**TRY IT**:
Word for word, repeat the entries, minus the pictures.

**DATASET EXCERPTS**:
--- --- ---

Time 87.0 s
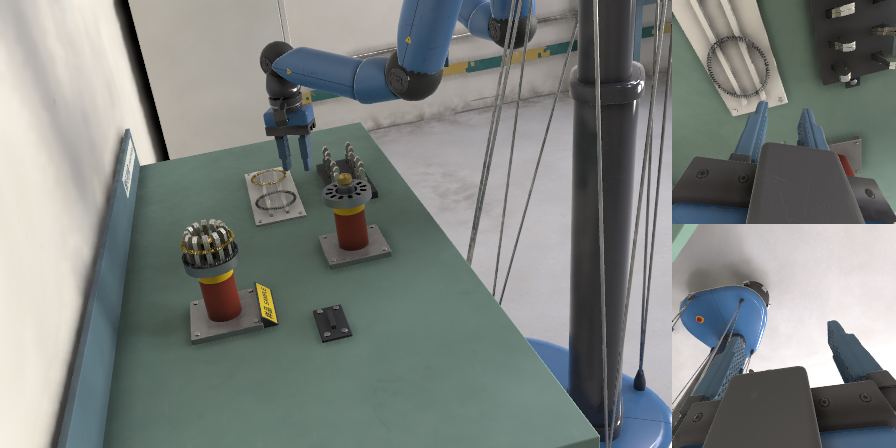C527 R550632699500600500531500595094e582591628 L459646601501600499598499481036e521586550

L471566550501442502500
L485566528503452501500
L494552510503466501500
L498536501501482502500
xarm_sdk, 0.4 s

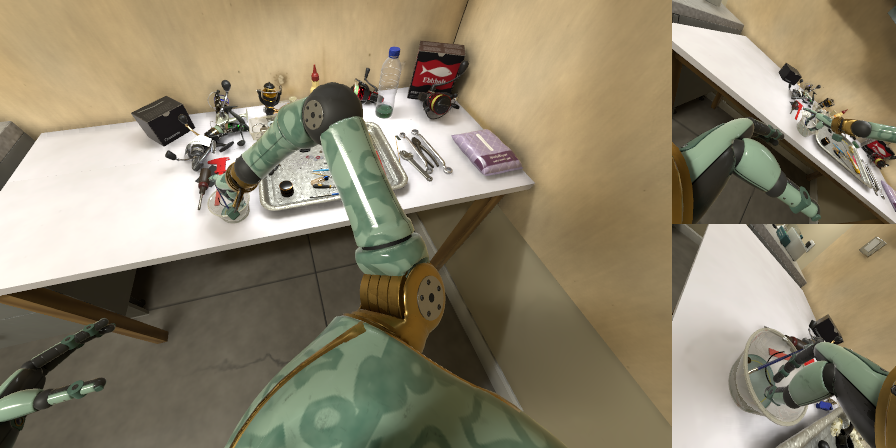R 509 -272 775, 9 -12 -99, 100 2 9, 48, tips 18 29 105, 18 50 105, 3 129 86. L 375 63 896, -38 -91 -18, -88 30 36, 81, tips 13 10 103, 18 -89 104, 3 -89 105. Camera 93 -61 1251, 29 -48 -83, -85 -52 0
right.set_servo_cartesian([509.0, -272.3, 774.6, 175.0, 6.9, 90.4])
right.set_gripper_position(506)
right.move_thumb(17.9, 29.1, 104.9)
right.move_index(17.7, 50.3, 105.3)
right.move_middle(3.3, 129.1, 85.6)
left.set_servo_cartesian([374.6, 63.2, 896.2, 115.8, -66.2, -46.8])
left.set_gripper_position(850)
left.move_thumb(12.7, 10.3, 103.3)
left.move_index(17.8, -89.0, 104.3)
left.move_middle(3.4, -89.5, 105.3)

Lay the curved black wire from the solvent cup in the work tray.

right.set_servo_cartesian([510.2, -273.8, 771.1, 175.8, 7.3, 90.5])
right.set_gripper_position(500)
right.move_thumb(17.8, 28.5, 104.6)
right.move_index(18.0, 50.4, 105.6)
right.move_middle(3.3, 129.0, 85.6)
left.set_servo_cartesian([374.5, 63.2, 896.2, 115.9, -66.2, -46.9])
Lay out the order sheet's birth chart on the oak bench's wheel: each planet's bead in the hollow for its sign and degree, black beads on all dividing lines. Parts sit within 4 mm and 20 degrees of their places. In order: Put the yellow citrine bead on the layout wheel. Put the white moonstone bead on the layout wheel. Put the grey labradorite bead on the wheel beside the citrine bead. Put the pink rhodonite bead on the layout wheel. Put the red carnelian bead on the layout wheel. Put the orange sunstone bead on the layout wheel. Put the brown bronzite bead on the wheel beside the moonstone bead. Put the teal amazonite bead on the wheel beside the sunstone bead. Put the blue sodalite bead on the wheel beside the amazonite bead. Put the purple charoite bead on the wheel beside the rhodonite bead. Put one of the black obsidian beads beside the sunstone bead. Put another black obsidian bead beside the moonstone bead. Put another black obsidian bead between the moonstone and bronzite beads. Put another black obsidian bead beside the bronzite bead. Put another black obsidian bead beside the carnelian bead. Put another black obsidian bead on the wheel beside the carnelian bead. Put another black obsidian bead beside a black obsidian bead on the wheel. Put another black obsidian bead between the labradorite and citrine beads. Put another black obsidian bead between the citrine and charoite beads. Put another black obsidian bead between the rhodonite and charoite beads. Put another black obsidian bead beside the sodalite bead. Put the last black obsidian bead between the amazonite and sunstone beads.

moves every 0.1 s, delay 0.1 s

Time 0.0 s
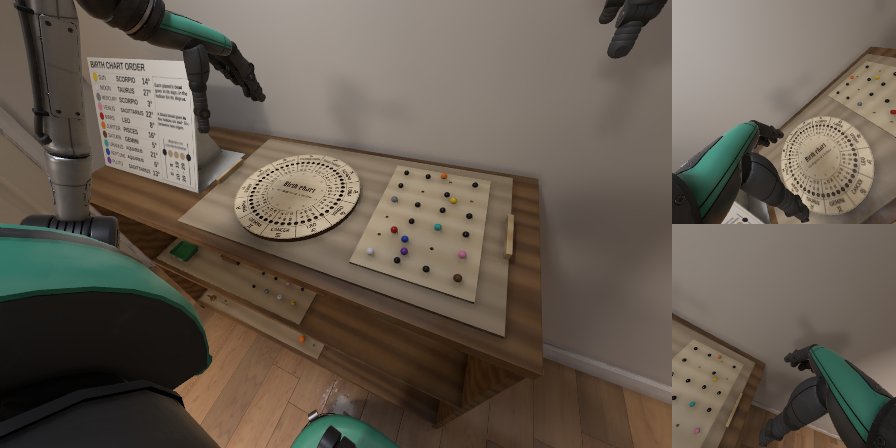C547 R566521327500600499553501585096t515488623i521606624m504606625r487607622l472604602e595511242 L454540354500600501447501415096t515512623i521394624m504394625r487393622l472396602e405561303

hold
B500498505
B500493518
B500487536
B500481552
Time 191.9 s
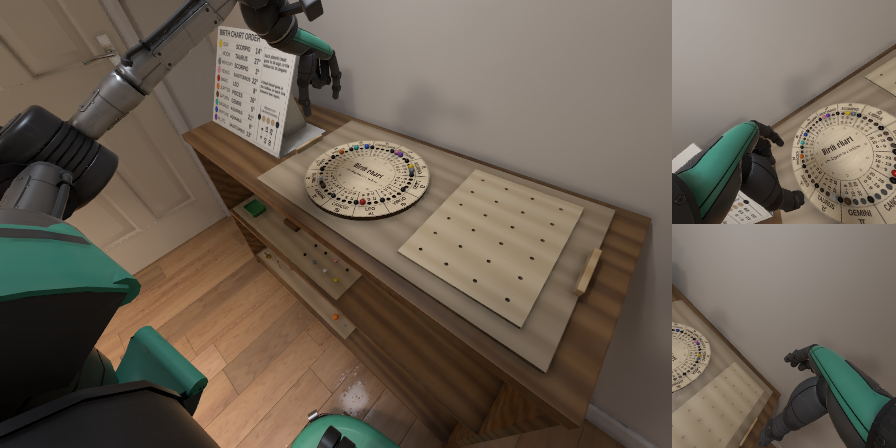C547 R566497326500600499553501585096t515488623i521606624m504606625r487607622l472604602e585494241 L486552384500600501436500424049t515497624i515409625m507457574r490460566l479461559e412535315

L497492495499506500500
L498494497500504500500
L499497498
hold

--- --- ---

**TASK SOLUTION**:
Time 87.0 s
C527 R550632699500600500531500595094e582591628 L459646601501600499598499481036e521586550

L471566550501442502500
L485566528503452501500
L494552510503466501500
L498536501501482502500
xarm_sdk, 0.4 s

R 509 -272 775, 9 -12 -99, 100 2 9, 48, tips 18 29 105, 18 50 105, 3 129 86. L 375 63 896, -38 -91 -18, -88 30 36, 81, tips 13 10 103, 18 -89 104, 3 -89 105. Camera 93 -61 1251, 29 -48 -83, -85 -52 0
right.set_servo_cartesian([509.0, -272.3, 774.6, 175.0, 6.9, 90.4])
right.set_gripper_position(506)
right.move_thumb(17.9, 29.1, 104.9)
right.move_index(17.7, 50.3, 105.3)
right.move_middle(3.3, 129.1, 85.6)
left.set_servo_cartesian([374.6, 63.2, 896.2, 115.8, -66.2, -46.8])
left.set_gripper_position(850)
left.move_thumb(12.7, 10.3, 103.3)
left.move_index(17.8, -89.0, 104.3)
left.move_middle(3.4, -89.5, 105.3)

Lay the curved black wire from the solvent cup in the work tray.

right.set_servo_cartesian([510.2, -273.8, 771.1, 175.8, 7.3, 90.5])
right.set_gripper_position(500)
right.move_thumb(17.8, 28.5, 104.6)
right.move_index(18.0, 50.4, 105.6)
right.move_middle(3.3, 129.0, 85.6)
left.set_servo_cartesian([374.5, 63.2, 896.2, 115.9, -66.2, -46.9])
Lay out the order sheet's birth chart on the oak bench's wheel: each planet's bead in the hollow for its sign and degree, black beads on all dividing lines. Parts sit within 4 mm and 20 degrees of their places. In order: Put the yellow citrine bead on the layout wheel. Put the white moonstone bead on the layout wheel. Put the grey labradorite bead on the wheel beside the citrine bead. Put the pink rhodonite bead on the layout wheel. Put the red carnelian bead on the layout wheel. Put the orange sunstone bead on the layout wheel. Put the brown bronzite bead on the wheel beside the moonstone bead. Put the teal amazonite bead on the wheel beside the sunstone bead. Put the blue sodalite bead on the wheel beside the amazonite bead. Put the purple charoite bead on the wheel beside the rhodonite bead. Put one of the black obsidian beads beside the sunstone bead. Put another black obsidian bead beside the moonstone bead. Put another black obsidian bead between the moonstone and bronzite beads. Put another black obsidian bead beside the bronzite bead. Put another black obsidian bead beside the carnelian bead. Put another black obsidian bead on the wheel beside the carnelian bead. Put another black obsidian bead beside a black obsidian bead on the wheel. Put another black obsidian bead between the labradorite and citrine beads. Put another black obsidian bead between the citrine and charoite beads. Put another black obsidian bead between the rhodonite and charoite beads. Put another black obsidian bead beside the sodalite bead. Put the last black obsidian bead between the amazonite and sunstone beads.

moves every 0.1 s, delay 0.1 s

Time 0.0 s
C547 R566521327500600499553501585096t515488623i521606624m504606625r487607622l472604602e595511242 L454540354500600501447501415096t515512623i521394624m504394625r487393622l472396602e405561303

hold
B500498505
B500493518
B500487536
B500481552
Time 191.9 s
C547 R566497326500600499553501585096t515488623i521606624m504606625r487607622l472604602e585494241 L486552384500600501436500424049t515497624i515409625m507457574r490460566l479461559e412535315

L497492495499506500500
L498494497500504500500
L499497498
hold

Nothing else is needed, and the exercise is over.